An abstract for Chhavi Mathur’s thesis is included below.
Defences are open to all members of the campus community as well as the general public. Please email greg.garrard@ubc.ca to receive the Zoom link for this defence.
ABSTRACT
The Okanagan Valley of British Columbia is often depicted in Canadian settler culture as an oasis in a desert, or a Garden of Eden, thanks to its exceptional climate and semi-arid shrub steppe biome. With its fruit, tourism, and wine industries, it is best known today as place of leisure and plenty. This idyllic and utopic image of the place is, however, complicated by the complex history of its cultural and material landscape. The Okanagan idealized by Canadians is, in fact, the traditional unceded territory of, primarily, the Syilx people. Since the late 19th century, through successive phases of settler colonialism in the Okanagan, the material and cultural landscape of the area has been written over, reshaped, transformed, and remains contested in many ways.

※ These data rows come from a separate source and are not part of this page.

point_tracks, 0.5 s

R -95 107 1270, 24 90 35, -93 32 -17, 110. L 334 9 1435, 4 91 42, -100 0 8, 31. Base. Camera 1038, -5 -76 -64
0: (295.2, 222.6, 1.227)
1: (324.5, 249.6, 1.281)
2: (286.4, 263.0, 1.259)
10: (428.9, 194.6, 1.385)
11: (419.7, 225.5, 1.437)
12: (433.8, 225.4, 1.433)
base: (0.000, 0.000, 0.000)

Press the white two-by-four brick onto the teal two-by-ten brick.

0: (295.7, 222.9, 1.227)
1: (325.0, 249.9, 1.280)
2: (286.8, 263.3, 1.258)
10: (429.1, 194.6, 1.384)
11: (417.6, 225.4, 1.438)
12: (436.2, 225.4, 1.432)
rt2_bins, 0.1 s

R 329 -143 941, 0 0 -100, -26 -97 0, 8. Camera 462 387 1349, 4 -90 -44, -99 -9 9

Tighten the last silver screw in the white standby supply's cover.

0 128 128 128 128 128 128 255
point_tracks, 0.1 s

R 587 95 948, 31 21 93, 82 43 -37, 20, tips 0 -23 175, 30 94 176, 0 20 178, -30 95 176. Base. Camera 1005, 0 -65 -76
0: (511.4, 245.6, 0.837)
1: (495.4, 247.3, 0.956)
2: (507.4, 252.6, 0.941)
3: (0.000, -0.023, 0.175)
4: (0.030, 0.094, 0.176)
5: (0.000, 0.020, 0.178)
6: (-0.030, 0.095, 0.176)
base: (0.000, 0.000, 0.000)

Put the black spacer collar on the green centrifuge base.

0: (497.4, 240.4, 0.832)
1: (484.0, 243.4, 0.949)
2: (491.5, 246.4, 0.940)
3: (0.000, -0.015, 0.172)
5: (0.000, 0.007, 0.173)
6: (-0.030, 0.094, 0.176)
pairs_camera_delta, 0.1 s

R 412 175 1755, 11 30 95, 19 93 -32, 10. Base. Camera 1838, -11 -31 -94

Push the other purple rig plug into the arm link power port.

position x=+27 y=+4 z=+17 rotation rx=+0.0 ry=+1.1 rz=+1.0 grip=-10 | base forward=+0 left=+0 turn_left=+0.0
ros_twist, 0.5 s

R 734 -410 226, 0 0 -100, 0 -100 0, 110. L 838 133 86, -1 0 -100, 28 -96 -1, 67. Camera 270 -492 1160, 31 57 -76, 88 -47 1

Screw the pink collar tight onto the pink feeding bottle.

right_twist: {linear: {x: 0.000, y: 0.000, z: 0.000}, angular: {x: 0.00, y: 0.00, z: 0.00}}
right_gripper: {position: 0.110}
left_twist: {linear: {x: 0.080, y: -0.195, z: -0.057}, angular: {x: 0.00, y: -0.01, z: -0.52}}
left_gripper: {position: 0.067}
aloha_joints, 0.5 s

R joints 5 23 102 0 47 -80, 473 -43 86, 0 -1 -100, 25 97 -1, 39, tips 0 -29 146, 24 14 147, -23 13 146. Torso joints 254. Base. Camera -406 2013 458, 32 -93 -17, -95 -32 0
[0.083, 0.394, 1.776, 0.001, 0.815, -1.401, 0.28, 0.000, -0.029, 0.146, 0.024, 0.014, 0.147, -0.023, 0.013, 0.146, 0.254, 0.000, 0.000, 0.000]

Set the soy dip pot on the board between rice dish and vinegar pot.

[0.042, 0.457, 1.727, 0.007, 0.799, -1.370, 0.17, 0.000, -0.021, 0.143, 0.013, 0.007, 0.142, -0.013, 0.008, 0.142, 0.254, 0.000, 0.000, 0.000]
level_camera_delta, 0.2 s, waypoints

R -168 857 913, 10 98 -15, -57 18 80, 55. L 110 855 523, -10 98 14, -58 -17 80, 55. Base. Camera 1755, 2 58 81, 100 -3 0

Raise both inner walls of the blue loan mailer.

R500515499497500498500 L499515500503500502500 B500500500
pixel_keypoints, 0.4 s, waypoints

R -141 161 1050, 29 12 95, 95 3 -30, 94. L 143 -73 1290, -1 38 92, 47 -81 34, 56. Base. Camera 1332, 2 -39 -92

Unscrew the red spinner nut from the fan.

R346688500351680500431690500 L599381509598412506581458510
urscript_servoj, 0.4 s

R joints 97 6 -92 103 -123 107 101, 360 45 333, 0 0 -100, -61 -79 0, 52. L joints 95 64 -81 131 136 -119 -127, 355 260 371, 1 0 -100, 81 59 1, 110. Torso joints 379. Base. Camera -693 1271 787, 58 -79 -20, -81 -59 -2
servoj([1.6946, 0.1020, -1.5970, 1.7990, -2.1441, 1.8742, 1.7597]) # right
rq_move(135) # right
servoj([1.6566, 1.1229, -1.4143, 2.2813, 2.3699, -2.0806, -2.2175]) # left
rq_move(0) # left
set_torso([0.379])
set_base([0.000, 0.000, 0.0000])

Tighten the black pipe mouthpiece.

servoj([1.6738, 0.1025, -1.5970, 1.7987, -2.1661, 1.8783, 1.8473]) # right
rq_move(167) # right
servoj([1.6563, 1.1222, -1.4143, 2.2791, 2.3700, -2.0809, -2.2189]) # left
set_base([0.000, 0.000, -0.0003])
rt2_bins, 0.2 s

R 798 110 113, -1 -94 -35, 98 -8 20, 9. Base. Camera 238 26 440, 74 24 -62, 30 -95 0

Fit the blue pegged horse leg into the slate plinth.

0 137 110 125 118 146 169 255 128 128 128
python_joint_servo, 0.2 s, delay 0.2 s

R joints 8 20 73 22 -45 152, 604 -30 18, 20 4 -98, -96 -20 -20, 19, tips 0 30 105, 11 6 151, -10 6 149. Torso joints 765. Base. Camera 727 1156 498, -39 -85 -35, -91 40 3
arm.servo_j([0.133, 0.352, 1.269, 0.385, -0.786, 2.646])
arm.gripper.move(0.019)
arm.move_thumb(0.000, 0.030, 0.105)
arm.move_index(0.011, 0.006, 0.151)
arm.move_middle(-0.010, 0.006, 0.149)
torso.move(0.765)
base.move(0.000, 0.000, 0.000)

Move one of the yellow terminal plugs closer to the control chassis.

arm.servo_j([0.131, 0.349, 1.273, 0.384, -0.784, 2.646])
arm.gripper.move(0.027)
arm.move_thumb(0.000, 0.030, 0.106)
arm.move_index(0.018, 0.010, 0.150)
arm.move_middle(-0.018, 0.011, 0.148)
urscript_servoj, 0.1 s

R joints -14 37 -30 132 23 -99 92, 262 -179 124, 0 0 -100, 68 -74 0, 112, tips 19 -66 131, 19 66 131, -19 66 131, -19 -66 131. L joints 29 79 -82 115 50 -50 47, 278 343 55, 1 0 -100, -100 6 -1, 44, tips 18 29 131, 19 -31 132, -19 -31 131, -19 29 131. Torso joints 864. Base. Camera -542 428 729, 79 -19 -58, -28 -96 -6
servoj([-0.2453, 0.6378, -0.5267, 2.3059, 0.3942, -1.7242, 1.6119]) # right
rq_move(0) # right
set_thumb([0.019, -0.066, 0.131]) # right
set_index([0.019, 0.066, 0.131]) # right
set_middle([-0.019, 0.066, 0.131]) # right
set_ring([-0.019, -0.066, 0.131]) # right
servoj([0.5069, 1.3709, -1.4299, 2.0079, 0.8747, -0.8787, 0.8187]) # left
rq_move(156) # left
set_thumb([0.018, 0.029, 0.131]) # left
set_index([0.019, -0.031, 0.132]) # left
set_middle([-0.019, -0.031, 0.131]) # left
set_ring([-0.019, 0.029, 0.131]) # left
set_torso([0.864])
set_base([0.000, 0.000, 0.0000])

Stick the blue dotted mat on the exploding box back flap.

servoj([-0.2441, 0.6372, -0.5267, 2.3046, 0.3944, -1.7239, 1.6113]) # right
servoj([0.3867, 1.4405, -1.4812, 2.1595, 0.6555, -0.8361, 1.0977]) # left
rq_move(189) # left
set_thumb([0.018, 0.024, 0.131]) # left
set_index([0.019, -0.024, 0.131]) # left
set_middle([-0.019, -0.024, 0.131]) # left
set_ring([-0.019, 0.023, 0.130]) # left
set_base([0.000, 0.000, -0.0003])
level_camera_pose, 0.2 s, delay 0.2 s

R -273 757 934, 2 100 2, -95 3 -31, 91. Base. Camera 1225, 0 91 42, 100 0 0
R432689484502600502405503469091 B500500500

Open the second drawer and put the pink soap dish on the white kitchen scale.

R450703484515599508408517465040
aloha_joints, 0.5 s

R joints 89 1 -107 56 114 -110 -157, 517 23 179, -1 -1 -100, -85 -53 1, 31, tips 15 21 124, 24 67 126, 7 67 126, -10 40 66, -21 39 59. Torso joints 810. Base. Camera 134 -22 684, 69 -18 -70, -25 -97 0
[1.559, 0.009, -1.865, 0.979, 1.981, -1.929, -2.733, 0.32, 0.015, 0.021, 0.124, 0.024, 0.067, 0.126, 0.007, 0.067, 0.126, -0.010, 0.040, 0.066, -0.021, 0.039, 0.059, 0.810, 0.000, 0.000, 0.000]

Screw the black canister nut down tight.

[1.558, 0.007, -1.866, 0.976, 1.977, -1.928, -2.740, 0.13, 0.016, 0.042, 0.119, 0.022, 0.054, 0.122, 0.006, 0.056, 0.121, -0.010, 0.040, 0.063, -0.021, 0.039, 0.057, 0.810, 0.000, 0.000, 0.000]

This thesis contributes to a discussion on the making of environmental cultures through an ecocritical reading of the role of the Beautiful British Columbia magazine – with a focus on the years 1959-1983 when it was funded by the provincial government – in shaping the idealized narrative and landscape aesthetic of the Okanagan Valley that persist to this day. The visual and textual analysis of the magazine is framed by the socio-political, economic, and material history of the region from the mid to late decades of the 20th century. While international tourists were presumably the primary audience of the magazine, this thesis argues that the magazine also served the province’s campaign to attract Anglophone migrants and to ‘sell’ British Columbia and more specifically the Okanagan as an idyllic home for white settler populations. It traces and uncovers some of the recurring aesthetic tropes that have constructed and framed both the British Columbian landscape generally and within that, the Okanagan Valley, as an idyllic place to live. It contrasts the white settler colonial landscape aesthetic of the Okanagan with Indigenous imaginations of the place. It brings out the fault lines and contradictions between the imposed settler aesthetic and the material affordances of the environment.